Dass dem so ist, dürfte nicht zuletzt mit Roland Stauder selbst zu tun haben. Sicher, seine Profi-Rennkarriere hat der 48-Jährige schon seit geraumer Zeit an den Nagel gehängt. Doch mit seinem Gewinn des Gesamtweltcups 2003 über diverse Erfolge bei der Transalp-Challenge, der Crocodile Trophy bis hin zum heimischen Dolomiten-Mann dürfte der drahtige Pustertaler diverse Generationen an Nachwuchs-Racern inspiriert haben. So auch Elisabeth Gietl, ihres Zeichens Bike-Guidin aus Toblach, gestandene XC-Racerin und zugleich die Dritte im Bunde für die heutige, abenteuerliche Tour.
Wer sein Velo liebt ... kurz vor dem Kniebergsattel kommen auch fitte Biker wie Roland und Elisabeth kurz an ihre Grenzen.
Foto: Ralf Glaser
Zwei Mountainbiker schieben einen Trail hinauf.
Wer sein Velo liebt ... kurz vor dem Kniebergsattel kommen auch fitte Biker wie Roland und Elisabeth kurz an ihre Grenzen.
Ein Panorama zum Niederknien. In den zentralen Dolomiten stehen berühmte Berge Spalier – allen voran die Drei Zinnen.
Foto: Ralf Glaser
Eine Mountainbikerin blickt auf das in der Ferne liegende Bergpanorama.
Ein Panorama zum Niederknien. In den zentralen Dolomiten stehen berühmte Berge Spalier – allen voran die Drei Zinnen.

Die Essenz des Stoneman

Bei aller Kondition und alpiner Erfahrung, die sich in dieser Gruppe sammelt, sind heute ein paar Sorgenfalten angebracht.   Der Himmel über den Südtiroler Dolomiten strahlt blau und die Fernsicht ist so gut, wie man es sich Ende September nur erhoffen kann. Andererseits hat erst vor zwei Tagen ein Tiefdruckgebiet die Dolomiten in ein Wintermärchen aus Schnee, Eis und Fels verwandelt. Zumindest oberhalb der Zweitausendmetermarke – aber genau dort wollen wir hin.

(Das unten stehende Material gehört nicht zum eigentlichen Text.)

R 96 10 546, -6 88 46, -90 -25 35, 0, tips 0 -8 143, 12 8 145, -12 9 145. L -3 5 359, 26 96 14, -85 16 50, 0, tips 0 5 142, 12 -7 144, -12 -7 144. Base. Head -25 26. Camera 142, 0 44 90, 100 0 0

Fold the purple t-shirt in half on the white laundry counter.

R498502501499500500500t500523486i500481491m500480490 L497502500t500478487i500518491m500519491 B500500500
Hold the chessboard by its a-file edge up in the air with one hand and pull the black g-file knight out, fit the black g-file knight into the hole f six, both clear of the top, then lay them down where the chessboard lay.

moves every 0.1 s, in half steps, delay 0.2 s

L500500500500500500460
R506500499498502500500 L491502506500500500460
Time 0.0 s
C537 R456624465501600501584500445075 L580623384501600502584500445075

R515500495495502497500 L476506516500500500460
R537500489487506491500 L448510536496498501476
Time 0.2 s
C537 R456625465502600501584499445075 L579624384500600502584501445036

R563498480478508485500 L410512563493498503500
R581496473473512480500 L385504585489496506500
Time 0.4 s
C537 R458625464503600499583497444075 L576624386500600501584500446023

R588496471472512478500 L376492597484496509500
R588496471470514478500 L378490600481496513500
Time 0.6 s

Auf dem Programm steht mit der Demuth-Passage der alpinste und fahrtechnisch anspruchsvollste Abschnitt von Roland Stauders Stoneman Trail.  Im alpinen Gelände ist ein kleines Schneepaket  selbst im Hochsommer nichts Ungewöhnliches. Doch im Normalfall ist der Spuk meist schnell wieder vorbei.  An diesem Morgen liegen die Temperaturen an der Bergstation der Helm-Seilbahn jedoch nur wenig oberhalb des Gefrierpunktes. Und je höher wir kommen, desto klarer wird, dass das Wort «angezuckert», wie der Karnische Grenzkamm bei Sonnenaufgang aus dem Tal heraus erschien, zum blanken Euphemismus gefriert. Immerhin: Gegen den schneidenden Wind hilft eine schneidige Pace. Und die legen Roland und Elisabeth vor – die Wärme in der Stube der Sillianer Hütte lockt.

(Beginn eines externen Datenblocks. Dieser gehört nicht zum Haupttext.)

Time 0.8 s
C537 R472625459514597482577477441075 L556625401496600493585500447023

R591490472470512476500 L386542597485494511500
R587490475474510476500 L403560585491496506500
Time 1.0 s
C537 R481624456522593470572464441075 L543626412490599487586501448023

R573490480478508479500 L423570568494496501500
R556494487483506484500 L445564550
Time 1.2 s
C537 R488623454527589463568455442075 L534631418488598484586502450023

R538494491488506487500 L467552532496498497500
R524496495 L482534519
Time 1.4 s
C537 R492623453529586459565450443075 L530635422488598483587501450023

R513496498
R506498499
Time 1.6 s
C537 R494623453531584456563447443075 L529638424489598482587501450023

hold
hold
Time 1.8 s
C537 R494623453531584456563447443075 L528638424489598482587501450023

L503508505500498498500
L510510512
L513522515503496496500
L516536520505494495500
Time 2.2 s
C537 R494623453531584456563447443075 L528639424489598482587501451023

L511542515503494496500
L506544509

«Die Idee beim Stoneman Trail war, den Leuten eine Race-Challenge zu bieten», erzählt Roland wenig später bei einer dampfenden Tasse Tee. «Aber ohne den Rennstress, wie er bei Marathons an der Tagesordnung ist. Der einzige Unterschied zu einem Marathon: Die Leute müssen den Stoneman Trail komplett fahren, um ihre Finisher-Trophäe zu ergattern. Eine Kurzstrecke gibt es nicht!» Das Konzept für diesen Spagat ist denkbar einfach. Satte 120 Kilometer, gespickt mit 4000 Höhenmetern Anstieg, misst der Parcours des Stoneman Dolomiti. Dort finden sich an neuralgischen Punkten der Strecke Kontrollstellen, an denen sich die im Finisher-Package befindliche Stempelkarte abstempeln lässt. Ob die Aspiranten die komplette Strecke dann aber in einem, in zwei oder gar in drei Tagen absolvieren, bleibt deren Ehrgeiz und Leistungsfähigkeit überlassen. Je nachdem, wie schnell jemand die komplette Strecke abspult, wird die Stoneman-Trophäe in Gold, Silber oder Bronze überreicht. Ob damit nicht der Manipulation Tür und Tor geöffnet ist? «Ach, die Kontrollpunkte einzeln anzufahren, wäre auch nicht weniger anspruchsvoll, als die komplette Strecke zu kurbeln», winkt Roland ab. «Und die Trophäe soll ja nur Motivation sein, sich zu einer Höchstleistung zu pushen. Mit Schummeleien würde man sich nur selbst betrügen.»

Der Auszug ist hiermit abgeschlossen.